Tsunami damaged corals in Port Blair
Coral reefs in the sea near A&N Islands chain may have suffered widespread damage from last week's devastating tsunami.
Breathtaking coral reefs in the sea near Andaman and Nicobar Island chain may have suffered widespread damage from last week's devastating tsunami, a senior official said on Friday.

Environmentalists are worried decomposing corpses, dead animals and trees left behind by the rushing wall of water could also affect the coral reefs that ring many of the more than 550 islands in the remote archipelago.
"The sheer mass of the wave could have broken fragile types of corals like 'branching' and 'leafy' coral. I fear widespread damage to the coral reef," DRK Sastry, the Zoological Survey of India's top official in the islands, said.
"When coral breaks, it forms rubble and the more dead coral, the more the impact on the impressive biodiversity of the coastal areas of the islands."
"Because of the putrefying matter, micro-organisms will affect the coral and cause diseases in the coral," Sastry said.
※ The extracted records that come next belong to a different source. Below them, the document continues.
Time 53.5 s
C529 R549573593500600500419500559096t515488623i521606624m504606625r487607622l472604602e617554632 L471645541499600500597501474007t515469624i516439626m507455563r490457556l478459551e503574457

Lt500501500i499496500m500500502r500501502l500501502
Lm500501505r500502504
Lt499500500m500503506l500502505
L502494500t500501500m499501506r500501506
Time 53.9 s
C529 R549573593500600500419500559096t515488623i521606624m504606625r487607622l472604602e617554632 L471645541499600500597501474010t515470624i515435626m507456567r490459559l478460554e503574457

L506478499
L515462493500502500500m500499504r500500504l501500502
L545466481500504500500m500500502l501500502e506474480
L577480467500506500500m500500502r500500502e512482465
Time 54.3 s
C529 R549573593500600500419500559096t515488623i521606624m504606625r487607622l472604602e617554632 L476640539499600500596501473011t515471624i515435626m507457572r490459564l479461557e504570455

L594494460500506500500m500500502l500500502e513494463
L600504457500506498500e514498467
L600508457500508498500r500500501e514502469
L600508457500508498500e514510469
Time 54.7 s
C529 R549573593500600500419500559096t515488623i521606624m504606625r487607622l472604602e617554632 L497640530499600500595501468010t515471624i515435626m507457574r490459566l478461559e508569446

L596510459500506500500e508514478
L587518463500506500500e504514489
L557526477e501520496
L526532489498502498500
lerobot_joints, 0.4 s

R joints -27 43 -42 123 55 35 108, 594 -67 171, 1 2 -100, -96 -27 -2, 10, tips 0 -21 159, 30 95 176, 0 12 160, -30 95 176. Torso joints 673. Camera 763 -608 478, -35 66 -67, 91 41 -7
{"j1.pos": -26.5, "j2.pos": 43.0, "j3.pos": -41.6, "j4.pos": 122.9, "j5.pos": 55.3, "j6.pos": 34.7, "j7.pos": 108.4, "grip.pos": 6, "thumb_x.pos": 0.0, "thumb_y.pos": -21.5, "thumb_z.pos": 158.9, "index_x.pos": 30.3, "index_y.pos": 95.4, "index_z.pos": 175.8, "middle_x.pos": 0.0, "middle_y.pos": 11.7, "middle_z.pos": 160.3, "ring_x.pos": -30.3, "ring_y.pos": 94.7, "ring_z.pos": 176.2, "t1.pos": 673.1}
More than 10 days after the tsunami, authorities have been struggling to assess the extent of the damage to the emerald isles, but officials say the retreating waters of the tsunami could have dumped huge amounts of silt and sand on the corals.
The coral reef in the Andaman Islands, which lie closer to the epicentre of the undersea quake off Sumatra that triggered the tsunamis than mainland India, is said to be among the richest in the world in terms of variety and is home to around 200 coral species.
Experts say some of the reefs around Sri Lanka and Thailand would have been crushed by the huge tsunami waves that have devastated southern Asia, an environmental and economic setback that could take years to reverse.
Reef-forming coral grows only about half a centimetre (one fifth of an inch) a year.
In 1998, due to unusually high temperatures globally, coral reefs in parts of the Indian and Pacific Ocean suffered from bleaching or loss of colour.
But the coral reef in the Andamans, still not a big destination on the tourist map, recovered almost totally.
Authorities in the Andamans have their fingers crossed after the deadly tsunami that killed about 150,000 people in Asia, more than 15,000 of them in India.
"It is essential to allow the coral to recover. After such an event, there must be no further stress. It will be a tragedy if the coral is lost forever," Sastry said.